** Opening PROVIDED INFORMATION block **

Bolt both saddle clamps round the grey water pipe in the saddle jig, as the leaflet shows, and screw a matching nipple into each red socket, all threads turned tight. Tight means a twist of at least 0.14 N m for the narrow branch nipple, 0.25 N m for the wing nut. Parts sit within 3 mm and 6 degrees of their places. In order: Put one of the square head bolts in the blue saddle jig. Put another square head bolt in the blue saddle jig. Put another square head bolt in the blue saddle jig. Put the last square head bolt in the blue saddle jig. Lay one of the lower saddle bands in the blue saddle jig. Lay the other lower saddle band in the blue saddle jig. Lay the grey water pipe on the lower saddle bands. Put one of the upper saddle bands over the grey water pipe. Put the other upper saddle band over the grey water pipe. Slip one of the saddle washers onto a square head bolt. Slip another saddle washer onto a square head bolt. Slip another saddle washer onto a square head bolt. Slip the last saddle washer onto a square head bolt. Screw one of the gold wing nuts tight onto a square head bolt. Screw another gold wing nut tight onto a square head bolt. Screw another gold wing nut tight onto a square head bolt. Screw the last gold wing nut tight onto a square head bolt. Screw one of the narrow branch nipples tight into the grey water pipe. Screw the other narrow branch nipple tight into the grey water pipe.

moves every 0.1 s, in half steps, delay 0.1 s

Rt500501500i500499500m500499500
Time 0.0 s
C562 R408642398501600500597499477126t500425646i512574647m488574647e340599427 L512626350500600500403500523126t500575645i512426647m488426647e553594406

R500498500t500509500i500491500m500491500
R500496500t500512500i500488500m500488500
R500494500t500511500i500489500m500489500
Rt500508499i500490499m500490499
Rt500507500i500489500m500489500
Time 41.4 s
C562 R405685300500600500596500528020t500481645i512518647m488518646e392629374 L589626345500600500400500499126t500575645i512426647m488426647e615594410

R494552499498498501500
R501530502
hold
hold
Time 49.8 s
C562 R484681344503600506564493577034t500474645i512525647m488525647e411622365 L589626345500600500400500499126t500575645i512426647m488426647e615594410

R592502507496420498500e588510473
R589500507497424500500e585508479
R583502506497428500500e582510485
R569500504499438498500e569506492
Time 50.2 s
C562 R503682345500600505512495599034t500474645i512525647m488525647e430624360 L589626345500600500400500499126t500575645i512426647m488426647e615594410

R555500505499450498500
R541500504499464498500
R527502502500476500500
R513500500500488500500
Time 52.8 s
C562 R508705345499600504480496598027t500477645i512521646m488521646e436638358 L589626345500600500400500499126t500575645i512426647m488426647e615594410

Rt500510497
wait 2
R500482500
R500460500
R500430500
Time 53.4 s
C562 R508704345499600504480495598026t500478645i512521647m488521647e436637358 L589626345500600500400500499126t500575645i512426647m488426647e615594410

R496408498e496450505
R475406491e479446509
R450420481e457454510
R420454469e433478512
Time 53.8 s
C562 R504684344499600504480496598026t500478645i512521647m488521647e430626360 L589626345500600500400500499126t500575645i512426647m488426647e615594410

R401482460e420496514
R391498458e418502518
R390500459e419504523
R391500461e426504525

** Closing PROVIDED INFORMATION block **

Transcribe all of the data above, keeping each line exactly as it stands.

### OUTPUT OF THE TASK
Bolt both saddle clamps round the grey water pipe in the saddle jig, as the leaflet shows, and screw a matching nipple into each red socket, all threads turned tight. Tight means a twist of at least 0.14 N m for the narrow branch nipple, 0.25 N m for the wing nut. Parts sit within 3 mm and 6 degrees of their places. In order: Put one of the square head bolts in the blue saddle jig. Put another square head bolt in the blue saddle jig. Put another square head bolt in the blue saddle jig. Put the last square head bolt in the blue saddle jig. Lay one of the lower saddle bands in the blue saddle jig. Lay the other lower saddle band in the blue saddle jig. Lay the grey water pipe on the lower saddle bands. Put one of the upper saddle bands over the grey water pipe. Put the other upper saddle band over the grey water pipe. Slip one of the saddle washers onto a square head bolt. Slip another saddle washer onto a square head bolt. Slip another saddle washer onto a square head bolt. Slip the last saddle washer onto a square head bolt. Screw one of the gold wing nuts tight onto a square head bolt. Screw another gold wing nut tight onto a square head bolt. Screw another gold wing nut tight onto a square head bolt. Screw the last gold wing nut tight onto a square head bolt. Screw one of the narrow branch nipples tight into the grey water pipe. Screw the other narrow branch nipple tight into the grey water pipe.

moves every 0.1 s, in half steps, delay 0.1 s

Rt500501500i500499500m500499500
Time 0.0 s
C562 R408642398501600500597499477126t500425646i512574647m488574647e340599427 L512626350500600500403500523126t500575645i512426647m488426647e553594406

R500498500t500509500i500491500m500491500
R500496500t500512500i500488500m500488500
R500494500t500511500i500489500m500489500
Rt500508499i500490499m500490499
Rt500507500i500489500m500489500
Time 41.4 s
C562 R405685300500600500596500528020t500481645i512518647m488518646e392629374 L589626345500600500400500499126t500575645i512426647m488426647e615594410

R494552499498498501500
R501530502
hold
hold
Time 49.8 s
C562 R484681344503600506564493577034t500474645i512525647m488525647e411622365 L589626345500600500400500499126t500575645i512426647m488426647e615594410

R592502507496420498500e588510473
R589500507497424500500e585508479
R583502506497428500500e582510485
R569500504499438498500e569506492
Time 50.2 s
C562 R503682345500600505512495599034t500474645i512525647m488525647e430624360 L589626345500600500400500499126t500575645i512426647m488426647e615594410

R555500505499450498500
R541500504499464498500
R527502502500476500500
R513500500500488500500
Time 52.8 s
C562 R508705345499600504480496598027t500477645i512521646m488521646e436638358 L589626345500600500400500499126t500575645i512426647m488426647e615594410

Rt500510497
wait 2
R500482500
R500460500
R500430500
Time 53.4 s
C562 R508704345499600504480495598026t500478645i512521647m488521647e436637358 L589626345500600500400500499126t500575645i512426647m488426647e615594410

R496408498e496450505
R475406491e479446509
R450420481e457454510
R420454469e433478512
Time 53.8 s
C562 R504684344499600504480496598026t500478645i512521647m488521647e430626360 L589626345500600500400500499126t500575645i512426647m488426647e615594410

R401482460e420496514
R391498458e418502518
R390500459e419504523
R391500461e426504525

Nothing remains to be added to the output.